Le matériel, lui aussi, trahit souvent son âge. Il y a des jeux qui paraissent vieux dès l’ouverture de la boîte. Junta, avec son carton fin et ses pions légers, ( je ne parle pas des billets, ni des dés…) sent le vieux, le simple contact raconte une autre époque, où le confort et la durabilité n’étaient pas des priorités. À l’inverse, Scythe assume des standards bien plus élevés. Le matériel n’est plus seulement un support : il fait partie intégrante de l’expérience de jeu.
Le graphisme et le thème jouent enfin un rôle majeur dans cette perception. Longtemps, l’esthétique a été reléguée au second plan, tant que les mécaniques tenaient debout. Power Grid est un excellent jeu, tendu et profond, mais son plateau utilitaire, son graphisme austère et sa gestion par billets demandent un réel effort d’entrée. Aujourd’hui, Azul montre à quel point le visuel peut accompagner la compréhension, donner envie et rendre l’expérience plus immédiate, sans rien enlever à la profondeur.

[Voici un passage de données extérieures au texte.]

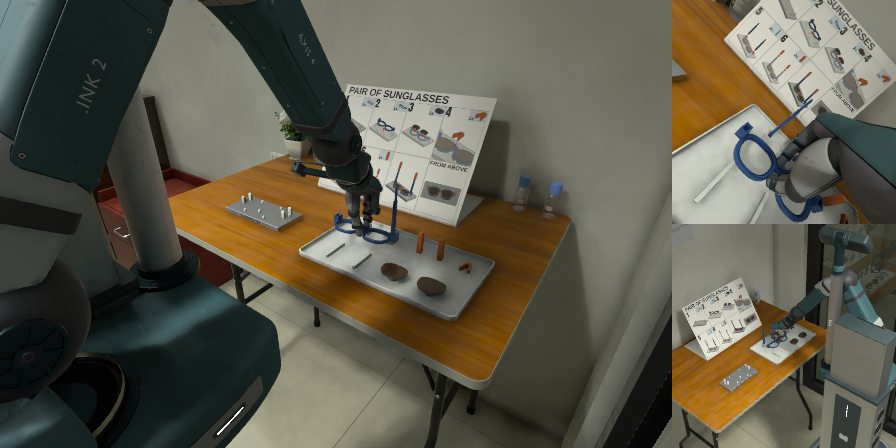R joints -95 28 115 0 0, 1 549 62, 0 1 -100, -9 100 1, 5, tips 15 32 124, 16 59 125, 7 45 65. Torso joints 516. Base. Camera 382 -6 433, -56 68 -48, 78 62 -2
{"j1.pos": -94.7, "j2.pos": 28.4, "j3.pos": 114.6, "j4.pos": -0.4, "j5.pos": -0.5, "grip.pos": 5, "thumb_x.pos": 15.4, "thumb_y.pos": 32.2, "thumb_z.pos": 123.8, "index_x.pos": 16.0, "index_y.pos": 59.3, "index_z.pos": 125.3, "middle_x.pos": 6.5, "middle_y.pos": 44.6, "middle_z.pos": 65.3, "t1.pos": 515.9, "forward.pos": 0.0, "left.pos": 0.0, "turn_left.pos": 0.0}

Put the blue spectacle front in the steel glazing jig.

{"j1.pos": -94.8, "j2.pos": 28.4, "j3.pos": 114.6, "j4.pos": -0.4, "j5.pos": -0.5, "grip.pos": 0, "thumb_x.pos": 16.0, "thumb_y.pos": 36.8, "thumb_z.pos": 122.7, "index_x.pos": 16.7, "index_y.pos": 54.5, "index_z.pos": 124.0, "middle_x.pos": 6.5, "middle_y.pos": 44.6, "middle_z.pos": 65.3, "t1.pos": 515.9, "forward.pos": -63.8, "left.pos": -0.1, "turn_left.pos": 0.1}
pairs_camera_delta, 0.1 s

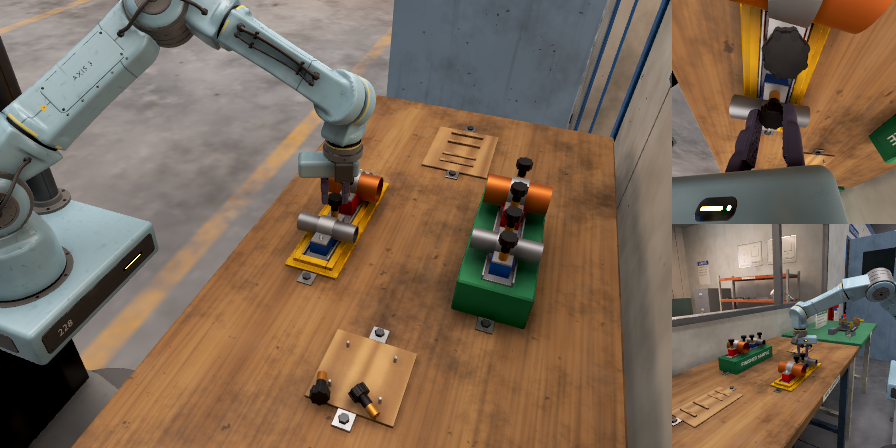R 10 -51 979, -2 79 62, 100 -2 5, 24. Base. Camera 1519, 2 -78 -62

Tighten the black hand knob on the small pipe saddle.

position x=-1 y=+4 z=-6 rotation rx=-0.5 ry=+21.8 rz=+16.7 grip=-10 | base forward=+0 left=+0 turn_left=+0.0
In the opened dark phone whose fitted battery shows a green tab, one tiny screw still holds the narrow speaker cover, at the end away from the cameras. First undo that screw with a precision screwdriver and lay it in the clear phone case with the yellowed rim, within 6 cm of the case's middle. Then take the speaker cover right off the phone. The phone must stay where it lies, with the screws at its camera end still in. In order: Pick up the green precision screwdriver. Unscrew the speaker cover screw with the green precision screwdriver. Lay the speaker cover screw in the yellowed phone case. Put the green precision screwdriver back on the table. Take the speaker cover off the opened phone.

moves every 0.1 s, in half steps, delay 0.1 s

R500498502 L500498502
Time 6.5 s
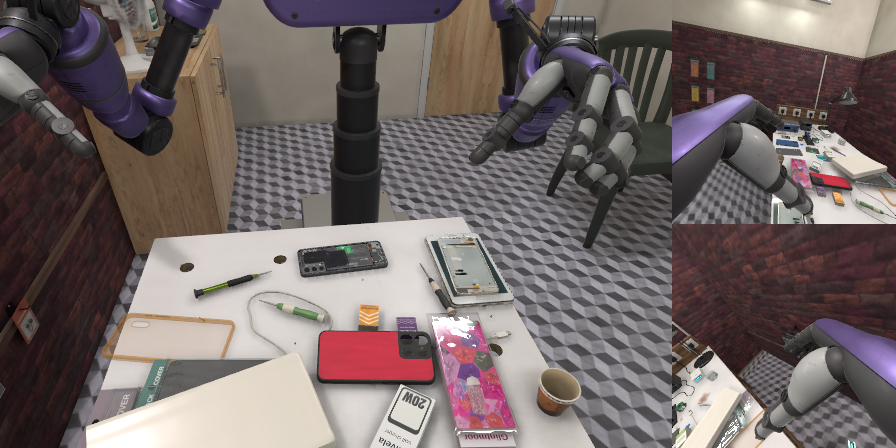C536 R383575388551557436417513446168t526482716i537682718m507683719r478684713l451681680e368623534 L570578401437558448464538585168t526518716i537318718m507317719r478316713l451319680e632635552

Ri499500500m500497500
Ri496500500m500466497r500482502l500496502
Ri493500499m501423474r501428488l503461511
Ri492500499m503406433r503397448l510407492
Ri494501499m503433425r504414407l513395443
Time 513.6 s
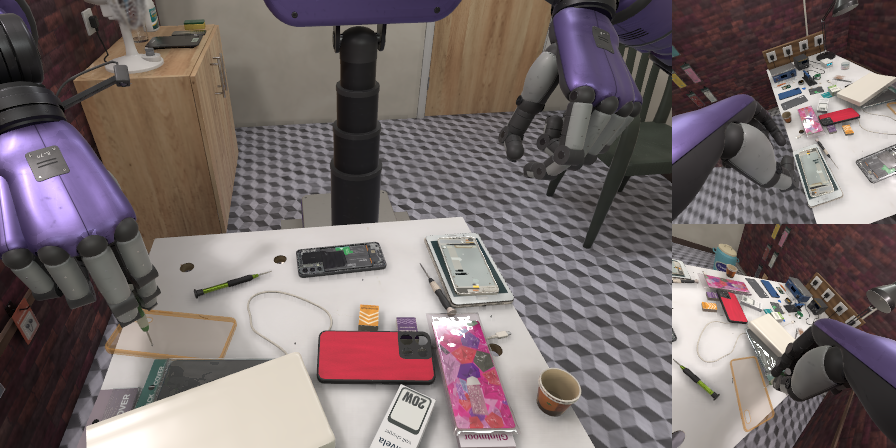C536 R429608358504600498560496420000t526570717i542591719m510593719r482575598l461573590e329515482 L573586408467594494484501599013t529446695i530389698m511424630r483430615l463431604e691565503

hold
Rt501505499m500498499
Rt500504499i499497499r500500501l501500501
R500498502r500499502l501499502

Tout cela s’accompagne d’une dernière évolution : la modularité. Certains jeux proposent une expérience figée, identique partie après partie. Les Aventuriers du Rail en est un bon exemple dans sa version de base : même plateau, mêmes règles, mêmes sensations. À l’inverse, Terraforming Mars propose une expérience adaptable, modulable, capable de s’ajuster à la table, au niveau des joueurs et à l’envie du moment. Cette souplesse explique largement sa longévité.

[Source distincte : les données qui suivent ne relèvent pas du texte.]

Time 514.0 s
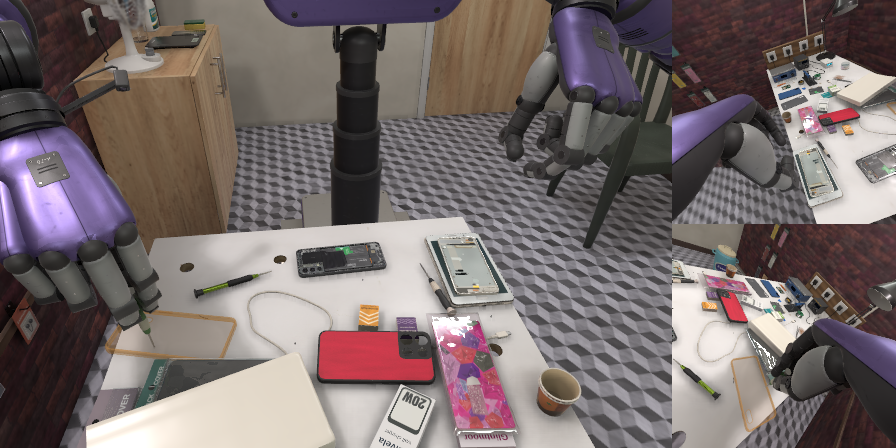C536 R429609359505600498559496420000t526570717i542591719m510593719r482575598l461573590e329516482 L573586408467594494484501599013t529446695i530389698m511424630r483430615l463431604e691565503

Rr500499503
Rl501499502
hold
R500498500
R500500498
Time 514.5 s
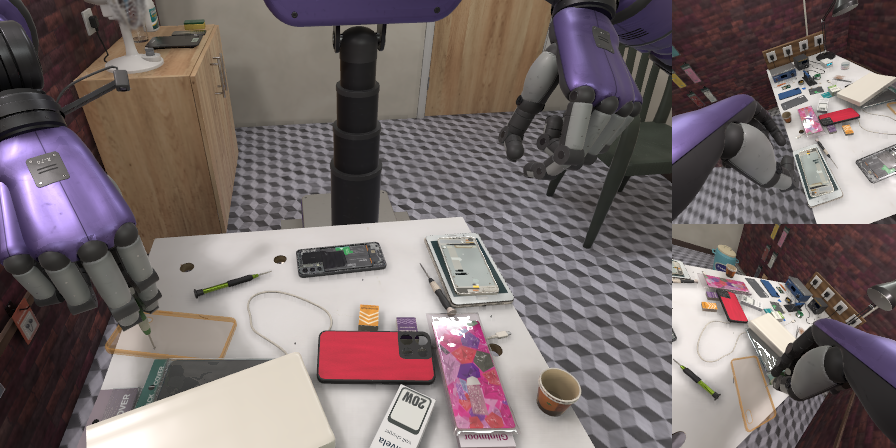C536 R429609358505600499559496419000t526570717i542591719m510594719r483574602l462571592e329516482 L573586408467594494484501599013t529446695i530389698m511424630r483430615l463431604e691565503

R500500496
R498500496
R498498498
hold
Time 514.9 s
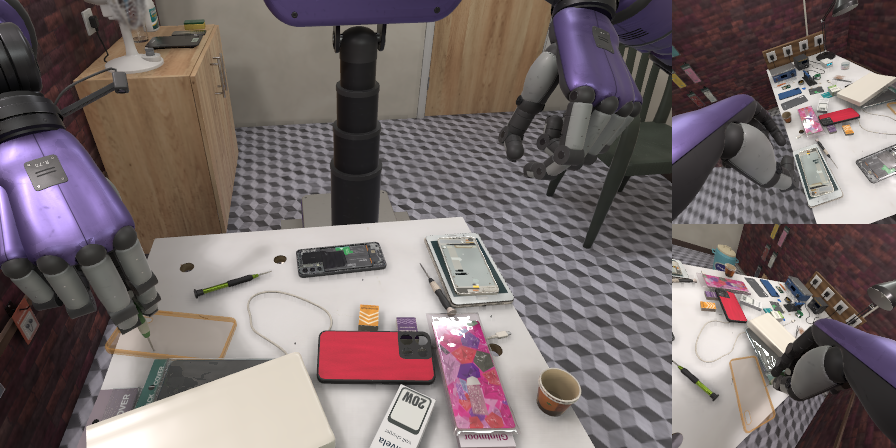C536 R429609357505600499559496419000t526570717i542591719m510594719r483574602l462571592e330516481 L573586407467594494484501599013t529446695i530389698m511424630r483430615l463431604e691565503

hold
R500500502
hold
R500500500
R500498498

Il y a aussi ce qui, aujourd’hui, ne passe plus du tout : l’évolution politique, culturelle et symbolique du jeu. Pendant longtemps, certains thèmes ou représentations n’étaient tout simplement pas questionnés. Exploitation humaine transformée en mécanique abstraite, vocabulaire hérité d’un autre âge, personnages interchangeables sans identité : tout cela faisait partie du décor. Mombasa en est un exemple frappant. Le jeu est solide, tendu, intelligemment conçu, mais son traitement de l’exploitation coloniale — ressources humaines anonymes, logique de profit décontextualisée — crée aujourd’hui un vrai malaise. Preuve que le problème n’est pas la mécanique, mais ce qu’elle choisit d’ignorer. Le fait que le jeu ait ensuite été réédité sous un autre thème (Skymines) n’est d’ailleurs pas anodin.

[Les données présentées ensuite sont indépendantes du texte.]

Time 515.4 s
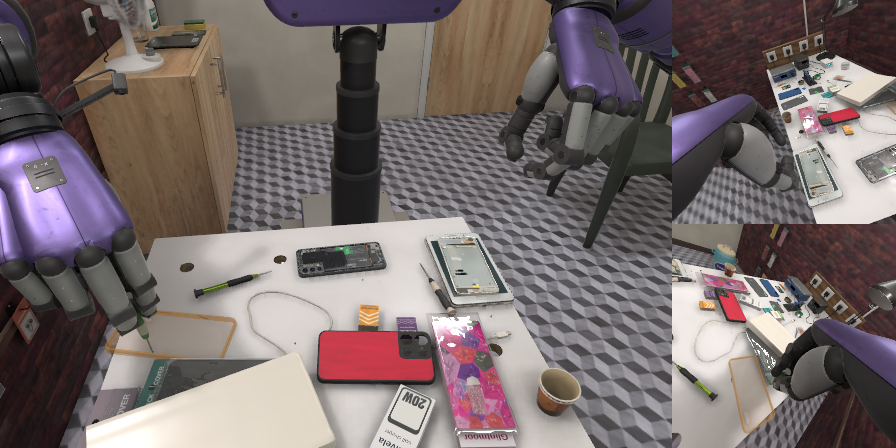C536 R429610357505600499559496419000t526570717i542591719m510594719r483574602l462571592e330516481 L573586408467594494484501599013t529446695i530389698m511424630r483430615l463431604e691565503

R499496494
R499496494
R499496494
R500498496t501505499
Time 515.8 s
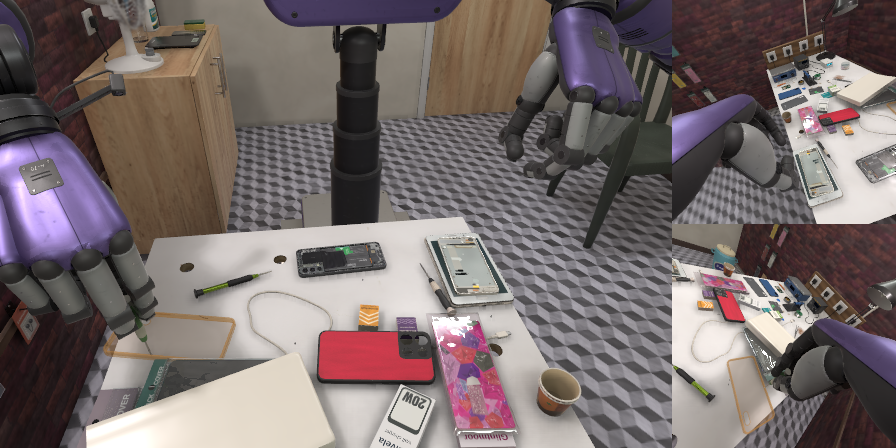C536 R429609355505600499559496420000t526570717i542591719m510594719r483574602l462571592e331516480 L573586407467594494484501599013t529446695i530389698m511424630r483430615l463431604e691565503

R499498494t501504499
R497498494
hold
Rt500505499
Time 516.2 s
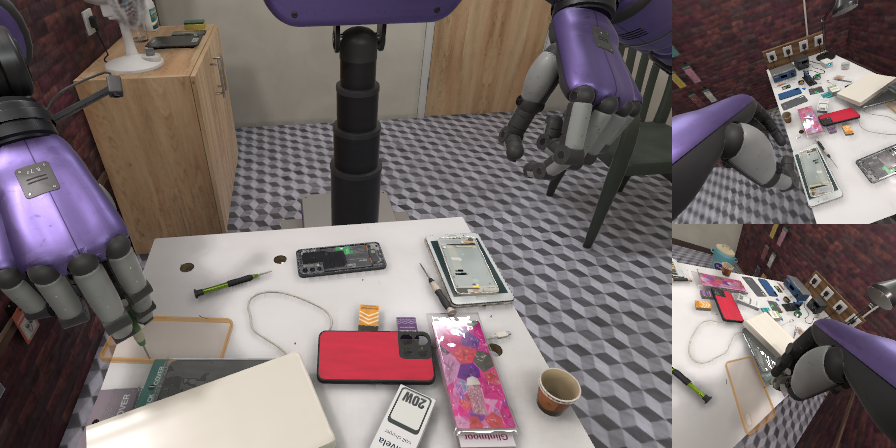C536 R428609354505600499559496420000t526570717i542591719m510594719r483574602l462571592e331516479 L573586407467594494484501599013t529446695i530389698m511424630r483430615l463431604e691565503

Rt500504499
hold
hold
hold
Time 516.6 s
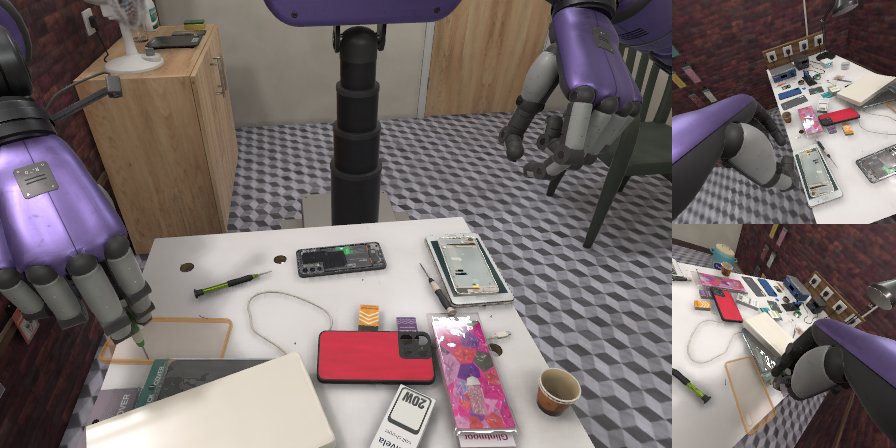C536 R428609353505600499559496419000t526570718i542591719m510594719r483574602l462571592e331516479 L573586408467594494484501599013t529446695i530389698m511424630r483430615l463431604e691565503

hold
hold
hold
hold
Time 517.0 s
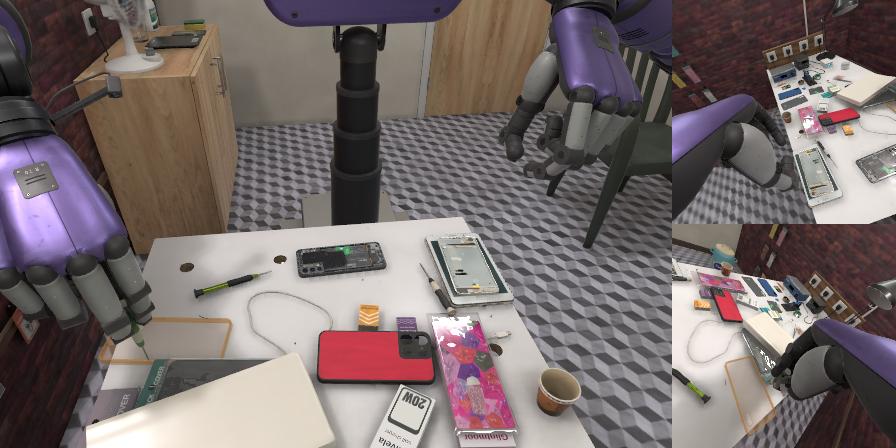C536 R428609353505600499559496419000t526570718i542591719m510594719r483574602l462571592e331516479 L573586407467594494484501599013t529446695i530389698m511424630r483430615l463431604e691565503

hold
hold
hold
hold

À l’inverse, Freedom: Le Chemin de Fer Clandestin montre que le jeu peut aborder des sujets lourds sans les édulcorer ni les instrumentaliser. Le thème de l’esclavage y est traité frontalement, avec contextualisation, respect et intention claire. Le jeu ne détourne pas l’histoire pour en faire un décor confortable : il l’assume, la met en tension, et oblige le joueur à se positionner. Là où certains titres anciens abstraient pour ne pas déranger, d’autres ont compris qu’on pouvait faire du jeu un espace de réflexion, sans sacrifier l’expérience ludique.
Les jeux d’hier ont été conçus avec les outils, les contraintes et les attentes de leur époque. Mais les auteurs ont appris. Ils ont affiné les codes, élevé les standards, repensé le rapport au temps, à l’information, au matériel et à l’aléatoire. Aujourd’hui, j’attends des jeux qu’ils respectent mon temps, mon attention et mon envie de jouer. Des jeux où le système tient debout sans demander au joueur de compenser, d’attendre ou de bricoler l’expérience autour de la table.
Les classiques restent là, et ils le méritent.
Mais en 2026, ce ne sont plus forcément ceux que j’ai envie de sortir.